Easy to confuse at first glance with its close relative the roach, the rudd can be recognized by its red fins (brighter on the underside), deep bronze-gold flanks and a distinctive steeply angled, protruding lower lip. (The roach, less vividly coloured, has silvery flanks, dull orange fins and a receding lower lip.)
Another identifying feature in the rudd is that the beginning of its dorsal fin is set well behind the front of the pelvic fins – in roach the dorsal fin is directly above the base of the pelvic fins. The rudd also has a sharp ridge, or keel, between the pelvic and anal fins.
Rudd and roach hybridize freely and there is great confusion about its identity when a hybrid is caught. One way of checking a hybrid is to look at the lips – the roach/rudd hybrid often has equal lips, neither protruding nor receding.
Positive identification is only important when the catch may qualify for a new record. In this case the fish may have to be killed so that experts can examine its pharyngeal (throat) teeth. Rudd have two rows of throat teeth, while roach have only one row. Hybrids, intermediate between the two, have only a partial second row.

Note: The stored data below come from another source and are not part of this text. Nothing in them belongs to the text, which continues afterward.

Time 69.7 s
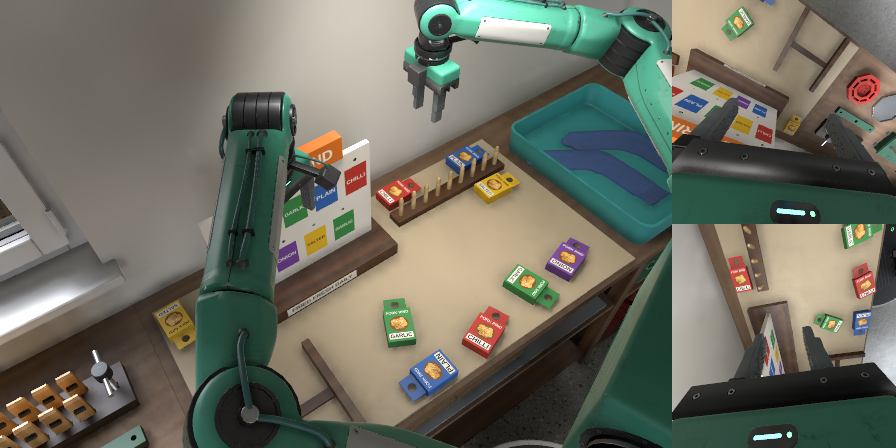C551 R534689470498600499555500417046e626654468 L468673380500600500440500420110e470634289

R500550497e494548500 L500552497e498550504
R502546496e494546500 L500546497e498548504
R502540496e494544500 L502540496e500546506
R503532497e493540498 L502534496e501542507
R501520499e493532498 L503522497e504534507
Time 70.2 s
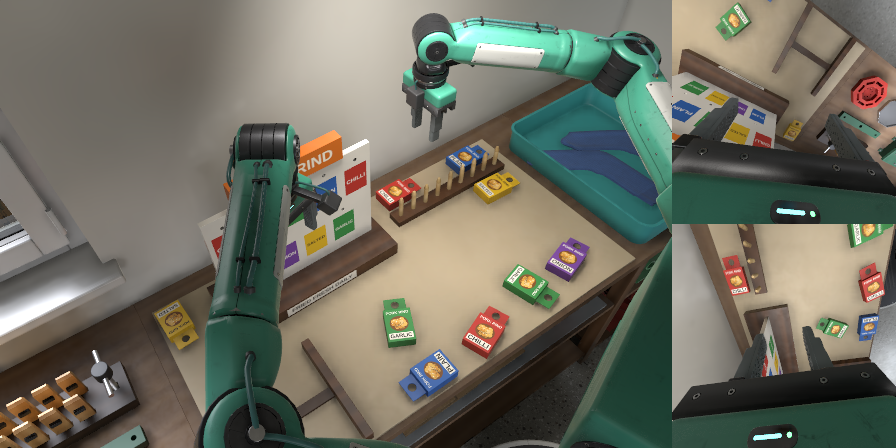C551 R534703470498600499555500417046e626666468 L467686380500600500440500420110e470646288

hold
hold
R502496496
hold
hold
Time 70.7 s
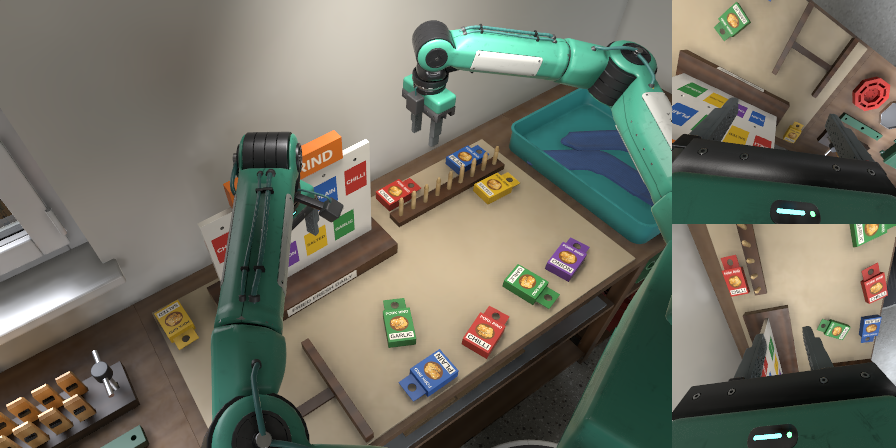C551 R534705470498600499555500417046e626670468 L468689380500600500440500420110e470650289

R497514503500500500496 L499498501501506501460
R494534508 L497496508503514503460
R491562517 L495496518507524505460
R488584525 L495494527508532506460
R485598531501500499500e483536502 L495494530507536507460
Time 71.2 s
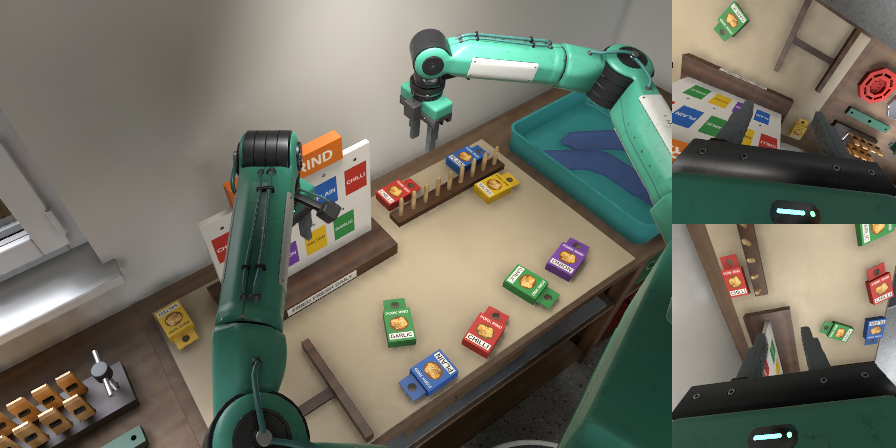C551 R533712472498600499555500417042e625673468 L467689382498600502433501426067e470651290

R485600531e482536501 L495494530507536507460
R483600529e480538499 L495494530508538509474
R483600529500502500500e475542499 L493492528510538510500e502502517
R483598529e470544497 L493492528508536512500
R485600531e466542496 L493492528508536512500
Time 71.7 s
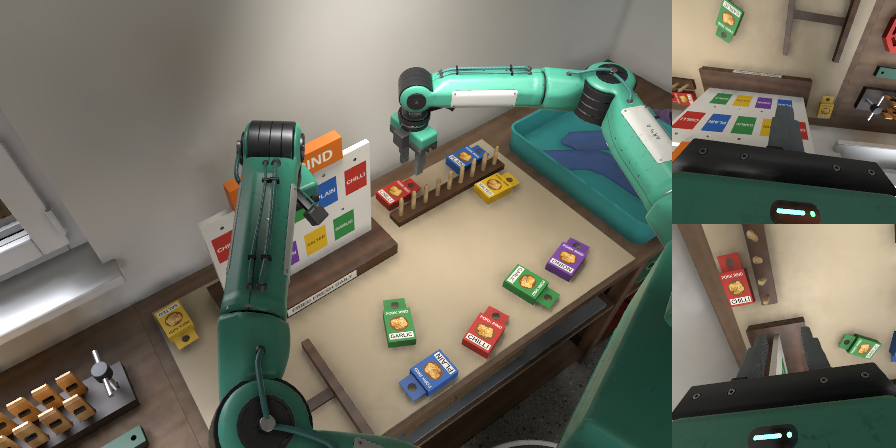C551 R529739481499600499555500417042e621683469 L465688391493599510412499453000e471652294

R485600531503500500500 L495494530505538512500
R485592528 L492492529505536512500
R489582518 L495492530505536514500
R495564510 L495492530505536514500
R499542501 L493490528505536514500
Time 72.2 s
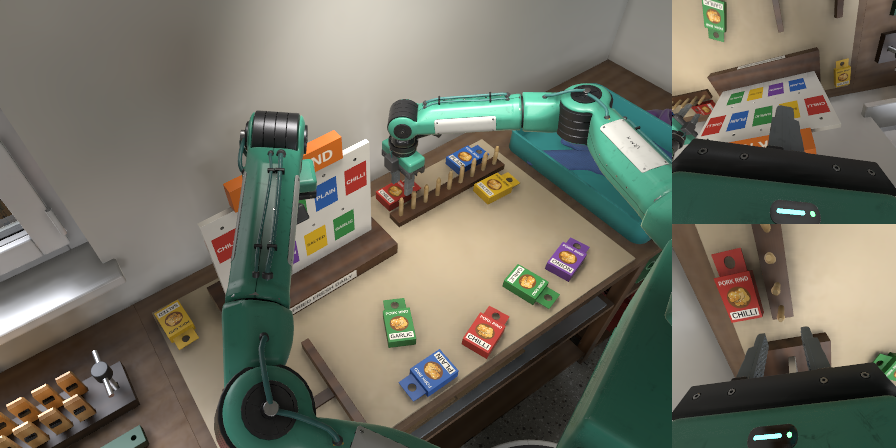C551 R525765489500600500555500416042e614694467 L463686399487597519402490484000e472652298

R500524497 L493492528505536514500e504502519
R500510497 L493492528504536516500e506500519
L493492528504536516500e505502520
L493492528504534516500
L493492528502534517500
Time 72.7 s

The rudd’s body is deep and a large well-fed specimen can be very broad across the shoulders. It is mainly a fish of still waters, with few populations thriving in rivers. It prefers reed or tree-lined waters where it can feed on fallen insects using its well-adapted mouth. The Norfolk Broads are ideal rudd habitat, but gravel pits, ponds, canals and lakes also have good populations.
Only nutrient-rich waters support large numbers of rudd. For some reason they tend to overpopulate suitable waters, resulting in thousands of stunted fish.
Follow the feeding
Because of the shape of the mouth – with the protruding lower lip – rudd feed more on the surface than roach. In warm weather they lie in shoals just under the surface, feeding on insects of all kinds. Rudd also take a variety of crustaceans and snails from the bottom, and a limited amount of plant matter – foraging about among weeds and reeds in the margins and middle depths of the water.
Large specimens occasionally take fish fry, while the young – like most members of the carp family – feed on animal plankton.
Rudd are known to come readily to a variety of baits – sweetcorn, maggots, bread and so on – but shoals take fright very easily, bolting away at the slightest disturbance. Because the fish scare so quickly they are tricky to approach and it can sometimes be quite difficult to catch more than one or two from a large shoal.
Rudd spawn at the end of May or early June, each female shedding anything from 90,000 to 200,000 tiny transparent yellow eggs which stick on to weeds and reed stems. The young, which hatch after six to eight days, are no larger than the head of a pin and spend the first part of their life sheltering in shoals in the water margins.
As the fry grow larger, they move out into deeper water and begin to feed on insects -both adults and larvae. They are fairly slow-growing and in some waters can take up to four years to reach maturity.
Unfortunately, the rudd is declining in many waters perhaps because of competition from other fish – roach in particular. About fifty years ago roach were rare in Ireland, where they are not native. But in recent years the populations of introduced roach have pushed the rudd into the background in many places. The situation is similar in quite a few waters in England.